8. Il suit de là que l'exercice du recours contentieux contre un décret d'extradition est, dans son ensemble, assorti de garanties suffisantes. Par suite, M. B... n'est pas fondé à soutenir que les dispositions du second alinéa de l'article 696-18 du code de procédure pénale seraient entachées d'une incompétence négative privant de garanties légales les exigences constitutionnelles qu'il invoque.

9. Il résulte de tout ce qui précède que la question de la conformité aux droits et libertés garantis par la Constitution de la disposition contestée ne présente pas un caractère sérieux. Il n'y a, dès lors, pas lieu de la renvoyer au Conseil constitutionnel.

D E C I D E :

--------------

Article 1er : Il n'y a pas lieu de renvoyer au Conseil constitutionnel la question prioritaire de constitutionnalité soulevée par M. B....

Article 2 : La présente décision sera notifiée à M. A...-C... B... et au garde des sceaux, ministre de la justice.
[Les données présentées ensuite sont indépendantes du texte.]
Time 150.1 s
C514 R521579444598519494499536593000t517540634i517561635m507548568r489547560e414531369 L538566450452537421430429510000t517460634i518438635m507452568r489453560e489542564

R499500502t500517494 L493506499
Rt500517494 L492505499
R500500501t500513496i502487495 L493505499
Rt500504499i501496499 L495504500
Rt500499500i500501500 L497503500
Copie en sera adressée au Conseil constitutionnel et au Premier ministre.


Synthèse
Formation : 2ème - 7ème chambres réunies
Numéro d'arrêt : 439436
Date de la décision : 31/12/2020
Type d'affaire : Administrative
Type de recours : Excès de pouvoir

Analyses

ACTES LÉGISLATIFS ET ADMINISTRATIFS - DROIT À UN RECOURS EFFECTIF (ART - 16) - INTERPRÉTATION CONFORME DU SECOND ALINÉA DE L'ARTICLE 696-18 DU CPP - CONSÉQUENCE - CARACTÈRE EXÉCUTOIRE D'UN DÉCRET D'EXTRADITION NON DÉFINITIF - ABSENCE [RJ1].
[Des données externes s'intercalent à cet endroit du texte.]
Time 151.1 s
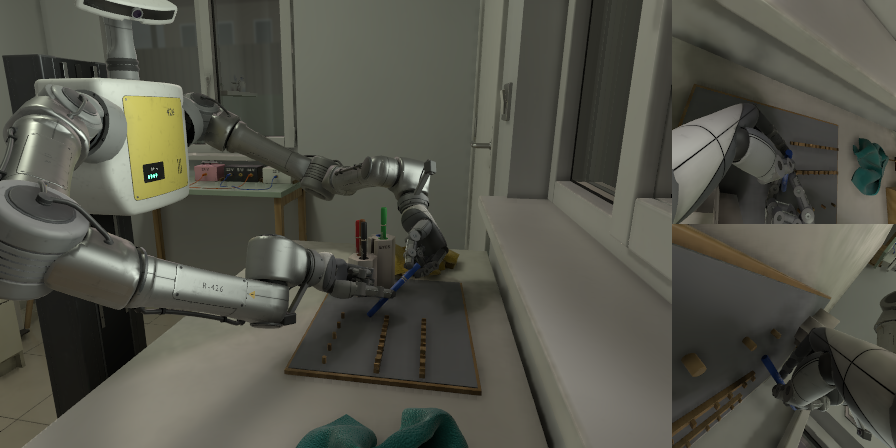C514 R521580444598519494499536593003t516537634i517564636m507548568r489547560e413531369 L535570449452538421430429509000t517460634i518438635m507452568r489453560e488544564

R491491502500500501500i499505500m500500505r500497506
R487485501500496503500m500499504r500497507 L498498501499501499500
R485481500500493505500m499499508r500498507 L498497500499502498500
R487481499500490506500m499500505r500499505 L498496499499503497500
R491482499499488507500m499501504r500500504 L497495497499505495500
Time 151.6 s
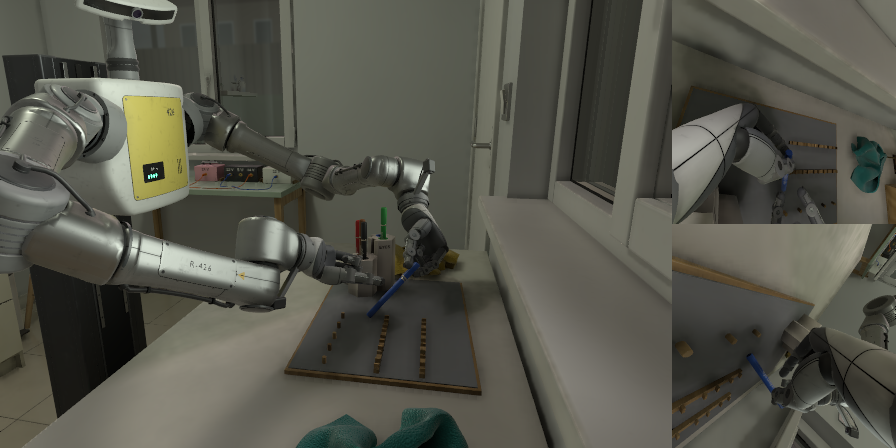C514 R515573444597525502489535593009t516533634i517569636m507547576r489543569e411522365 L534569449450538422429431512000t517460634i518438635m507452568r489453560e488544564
01-015-03-01-01-01 Il résulte du second alinéa de l'article 696-18 du code de procédure pénale (CPP), tel qu'interprété au regard de l'article 16 de la Déclaration des droits de l'homme et du citoyen et à la lumière d'un usage constant, qu'un décret d'extradition ne saurait être mis à exécution tant que le délai de recours n'est pas expiré et, le cas échéant, tant que le Conseil d'Etat, saisi d'un recours dans ce délai, n'a pas statué. Il ne peut dès lors être fait grief au second alinéa de l'article 696-18 du CPP de ne pas avoir prévu d'effet suspensif à l'exercice d'un tel recours.
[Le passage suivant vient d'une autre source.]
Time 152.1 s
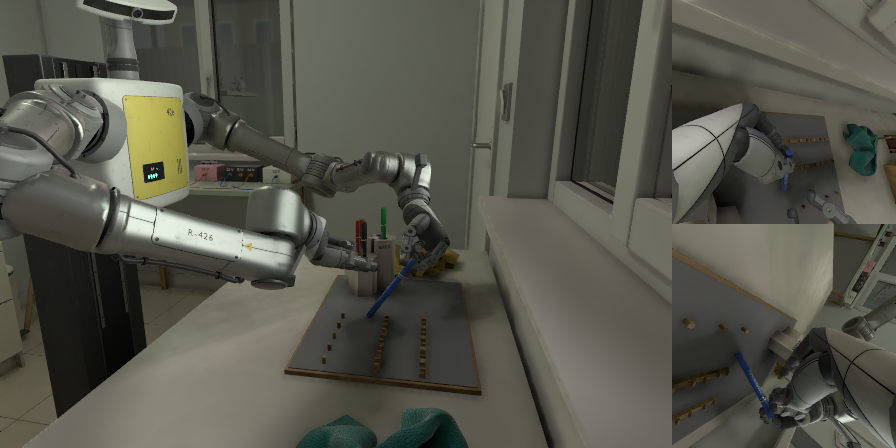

DROITS CIVILS ET INDIVIDUELS - EXTRADITION (VOIR : ÉTRANGERS) - DÉCRET D'EXTRADITION NON DÉFINITIF - CARACTÈRE EXÉCUTOIRE - ABSENCE [RJ1].

26-045 Il résulte du second alinéa de l'article 696-18 du code de procédure pénale (CPP), tel qu'interprété au regard de l'article 16 de la Déclaration des droits de l'homme et du citoyen et à la lumière d'un usage constant, qu'un décret d'extradition ne saurait être mis à exécution tant que le délai de recours n'est pas expiré et, le cas échéant, tant que le Conseil d'Etat, saisi d'un recours dans ce délai, n'a pas statué. Il ne peut dès lors être fait grief au second alinéa de l'article 696-18 du CPP de ne pas avoir prévu d'effet suspensif à l'exercice d'un tel recours.

ÉTRANGERS - EXTRADITION - DÉCRET D'EXTRADITION NON DÉFINITIF - CARACTÈRE EXÉCUTOIRE - ABSENCE [RJ1].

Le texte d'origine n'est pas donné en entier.